Mayor Bloomberg’s announcement Tuesday of a plan to boost services for people with illnesses related to the attacks — including a $16 million center at Bellevue Hospital — is a “step in the right direction,” a spokeswoman for a coalition of health and legal advocacy groups called Beyond Ground Zero Network, Karah Newton, said. She added that the government needs to be do more.

Ms. Newton said her coalition is angry that Mr. Bloomberg refuses to acknowledge a cause-and-effect relationship between the terrorist attack and the diseases the workers and residents protesting say they are suffering.

“Maybe you can describe it as a drop in very large bucket,” she said, referring to Mr. Bloomberg’s plan. “It just barely scratches the surface.”

The protesters, who shouted in English, Spanish, and Chinese, and the politicians who flanked them saved their most ferocious criticism for Governor Pataki. One protester carried a ragged doll topped with a caricature of the governor.
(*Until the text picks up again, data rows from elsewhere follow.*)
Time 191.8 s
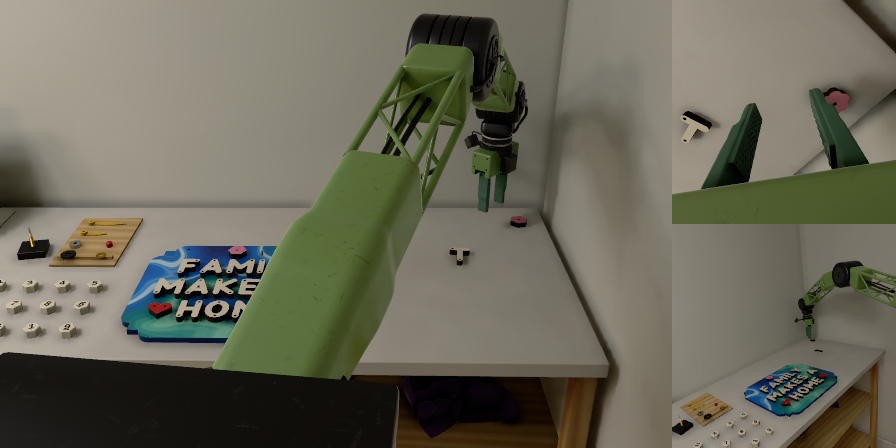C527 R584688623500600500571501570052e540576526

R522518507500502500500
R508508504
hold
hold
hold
“In the days after the attacks, many, many undocumented immigrants came to the assistance of this city and this nation and toiled long hours amidst the toxic debris from the World Trade Center,” Rep. Jerrold Nadler said at the rally.

“No one, no city agency, no federal agency, no state agency asked them if they were documented. They didn’t ask for papers. They were here … to help this nation recover,” Rep. Nydia Velázquez said.

Mr. Nadler said he plans to introduce legislation calling for health benefits for residents and clean-up workers.